Por sua vez, “o avantesma da Lagoinha, excêntrico, cruel, quase disforme, é um senhor todo de preto, sem rosto, que exala vago cheiro de enxofre e chora um choro convulsivo”. A historiadora, no posfácio “Poesia, Memória, História: Modos de Contar”, expõe os contrastes: “Ao inverso da Serra, a Lagoinha era o lugar do jogo, da prostituição, da boemia – a margem que separava a cidade que se imaginava modernista, de sua gente, insalubre e extraviada. Hoje em dia, a face mais visível do bairro foi inteiramente demolida.
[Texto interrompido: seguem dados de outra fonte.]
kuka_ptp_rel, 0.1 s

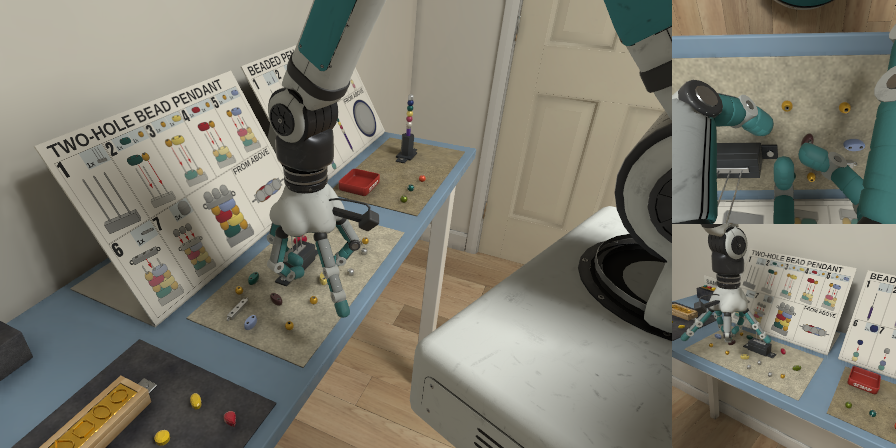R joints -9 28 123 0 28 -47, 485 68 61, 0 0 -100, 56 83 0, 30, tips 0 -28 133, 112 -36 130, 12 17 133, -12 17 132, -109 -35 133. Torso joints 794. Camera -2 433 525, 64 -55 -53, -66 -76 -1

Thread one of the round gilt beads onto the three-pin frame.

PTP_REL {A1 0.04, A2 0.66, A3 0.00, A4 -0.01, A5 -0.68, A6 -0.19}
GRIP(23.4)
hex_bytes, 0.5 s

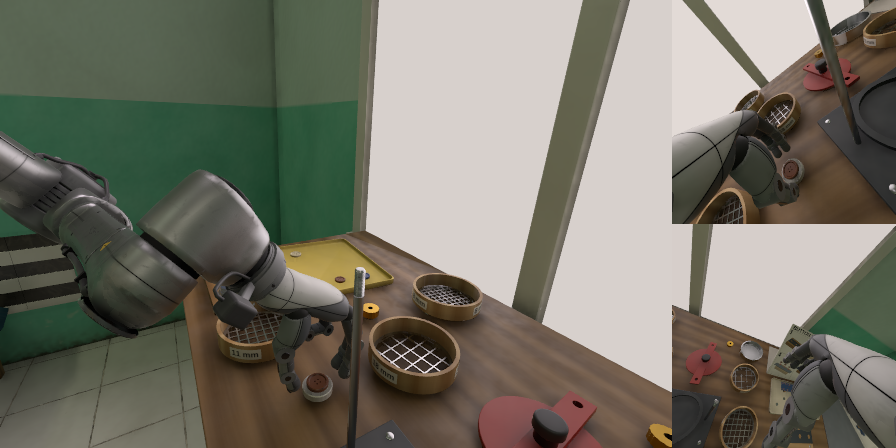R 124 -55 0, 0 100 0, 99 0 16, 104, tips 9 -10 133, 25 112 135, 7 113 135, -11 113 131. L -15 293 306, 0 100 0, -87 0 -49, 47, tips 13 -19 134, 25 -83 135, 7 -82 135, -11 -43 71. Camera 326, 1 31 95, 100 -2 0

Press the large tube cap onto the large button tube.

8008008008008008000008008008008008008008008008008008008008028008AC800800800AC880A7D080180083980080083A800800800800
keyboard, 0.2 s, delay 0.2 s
O que sobrou vem sendo sugado pelo complexo de viadutos que se derrama em direção à Pampulha”.





OUTROS VERSOS Na palavras de Heloisa Starling, “outros versos trazem fragmentos do cotidiano da cidade e permitem ver a história também de diferentes perspectivas: as moças de chapéu e sombrinha; o farmacêutico Artur Viana; as professorinhas que invadem a desprevenida Belô, como ele diz; Batista Santiago, revisor de jornal e trovador noturno; Eduardinho, o gerente que nunca tem dinheiro”.
 
Heloisa ressalta ainda que “os versos trazem lugares que se tornam personagens: o crepúsculo na Serra do Curral; a Praça da Liberdade e o Parque Municipal; o bairro da Floresta; as confeitarias de Clara Weiss, Estrela e Pingo de Ouro; o cinema Odeon; o presépio do Pipiripau; o Clube das Violetas.”
 
Na cidade que sucedeu Curral del Rei e se tornou metrópole, há outros espectros. “Não faz parte de ‘Boitempo’, mas Drummond conta, em outro poema, a história de um terceiro fantasma. A Moça Fantasma que desce a Serra do Curral, em calmo desespero, para recolher, nas ruas do bairro dos Funcionários, os amores nascidos da certeza de que os amantes jamais voltarão a se encontrar. E deixa, em seu rastro, um cheiro doce de jasmim, de dama-da-noite, de magnólia, que se prolonga até a Rua Ceará, nos limites do bairro dos Funcionários – o perfume das flores dos antigos quintais das casas do bairro Funcionários. E seu contraponto é a solidão: uma nuvem gelada que escapou da serra do Curral.”





Aparição no Bairro da Serra

Cumpre seu destino, pontualmente, à meia-noite e trinta do mês de junho, na Rua do Ouro, quase na esquina da Avenida do Contorno. Um cavalheiro de terno preto e guarda-chuva, imóvel, na rua. Talvez um dos funcionários públicos anônimos do começo da história de Belo Horizonte. O lugar da aparição marca também uma das margens originais de onde principiava a zona suburbana da capital. No Bairro da Serra, se refugiaram despossuídos de toda espécie, parte significativa dos milhares de operários da construção civil vagando, depois de erguida a capital, sem trabalho – destino semelhante ao dos burocratas foi o esquecimento, a escuridão da noite, vazio, o ilimitado do espaço urbano.

Avantesma da Lagoinha

Um senhor vestido todo de preto, mas sem traço de rosto ou feição. Ao contrário de seu similar da Serra, o Avantesma da Lagoinha é uma aparição disforme, excêntrica, cruel, que exala vago cheiro de enxofre e chora um choro convulsivo. Antigamente, costumava descarrilar bondes sentando-se, imóvel, entre os trilhos. Talvez porque lhe pareça necessário revelar os rastros e a presença de uma gente submetida por muito tempo ao princípio de segregação física e espacial que orientou o projeto original de construção da nova capital. O Bairro da Lagoinha serviu de primeiro refúgio para boa parte da população pobre de Belo Horizonte construir suas cafuas e barracos. Hoje, o Avantesma da Lagoinha ainda se pendura pelas bordas do complexo de viadutos que se esparrama em direção à Pampulha.